Understand & Evaluate

  1. In small groups, watch the video interview/s with one of the three scholars: John Dickson, John Lennox, or John Walton.
    1. Complete this Connect-Extend-Challenge table for the interview you watched.
    2. Discuss and record your answers to the following questions:
        1. What is the main argument of the video?
        2. What are some reasons given for why the scholar thinks the Biblical account of creation can be read in harmony with modern science?
        3. What do you think are some of the main strengths and/or weaknesses of their argument?
    3. Present your answers to the rest of the class.
  2. Read the article from Simon Smart. In your opinion, which of the ways of reading Genesis that Simon outlines makes the most sense to you?
  3. Read the article from Chris Mulherin. Thinking about the kettle analogy he describes, discuss the following questions:
    1. How could both Christians and modern scientists be guilty of ‘confusing causes’ when it comes to thinking about the creation of the world and the life in it?
    2. In your opinion, does the kettle analogy help to reconcile the Bible’s account of creation with common scientific belief? Can you think of any other analogies which could also be helpful?

Bible Focus

Read Genesis 1:1-2:3 and Psalm 33:6-9. 

  1. What do you think is the genre of these passages?
  2. What are the key things that these accounts of creation are attempting to convey?
  3. What information about creation do these passages not give us?
  4. The Bible’s creation account is written to illustrate big truths about the world and our place in it. In light of Psalm 33, what implications would there be for us if this account were true?

Apply

  1. Imagine you are publicly debating someone who is arguing that belief in science and the Bible’s account of creation are incompatible. What arguments could you use to challenge their views? What extra information would you like to have to build your argument?
  2. What questions or doubts (if any) do you still personally have about how the Bible’s account of creation might be compatible with modern scientific theory?

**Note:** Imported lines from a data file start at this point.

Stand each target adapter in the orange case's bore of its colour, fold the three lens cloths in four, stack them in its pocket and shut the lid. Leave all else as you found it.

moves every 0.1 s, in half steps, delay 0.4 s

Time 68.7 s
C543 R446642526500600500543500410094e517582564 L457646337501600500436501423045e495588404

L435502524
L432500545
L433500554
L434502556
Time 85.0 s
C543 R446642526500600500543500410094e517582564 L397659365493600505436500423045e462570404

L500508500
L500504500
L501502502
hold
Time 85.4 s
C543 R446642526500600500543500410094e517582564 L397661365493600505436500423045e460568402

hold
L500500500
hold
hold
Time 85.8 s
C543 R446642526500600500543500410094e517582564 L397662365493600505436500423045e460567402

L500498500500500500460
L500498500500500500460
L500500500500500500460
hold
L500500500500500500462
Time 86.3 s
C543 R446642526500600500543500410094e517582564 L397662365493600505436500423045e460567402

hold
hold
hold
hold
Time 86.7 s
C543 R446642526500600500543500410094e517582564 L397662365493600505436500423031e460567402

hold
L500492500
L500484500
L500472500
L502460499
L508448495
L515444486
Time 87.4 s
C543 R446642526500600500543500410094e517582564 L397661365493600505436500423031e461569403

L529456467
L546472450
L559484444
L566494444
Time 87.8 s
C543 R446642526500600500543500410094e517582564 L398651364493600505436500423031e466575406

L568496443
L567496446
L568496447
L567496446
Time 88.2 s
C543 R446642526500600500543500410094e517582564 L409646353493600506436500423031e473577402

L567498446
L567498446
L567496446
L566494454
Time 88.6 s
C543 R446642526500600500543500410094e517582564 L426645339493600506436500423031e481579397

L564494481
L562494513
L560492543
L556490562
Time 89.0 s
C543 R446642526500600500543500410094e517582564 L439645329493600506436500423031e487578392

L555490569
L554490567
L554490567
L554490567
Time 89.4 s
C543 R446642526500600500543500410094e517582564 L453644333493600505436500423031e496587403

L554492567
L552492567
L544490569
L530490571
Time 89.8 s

Write these on a post-it note to be displayed in the classroom.
  3. Complete the ‘I used to think … Now I think …‘ Thinking Routine in light of the information and opinions you have explored in this lesson.

Extend

  1. Read the two papers by John Dickson – The genre of Genesis 1: an historical approach, and The purpose of Genesis 1: an historical approach. Write a one-page reflection on the ideas presented in these papers that you found interesting and that shed further light on how to read Genesis 1.
  2. Explore the bite-sized video interview clips from CPX’s Science vs Faith collection, and write a one sentence summary for three of the videos.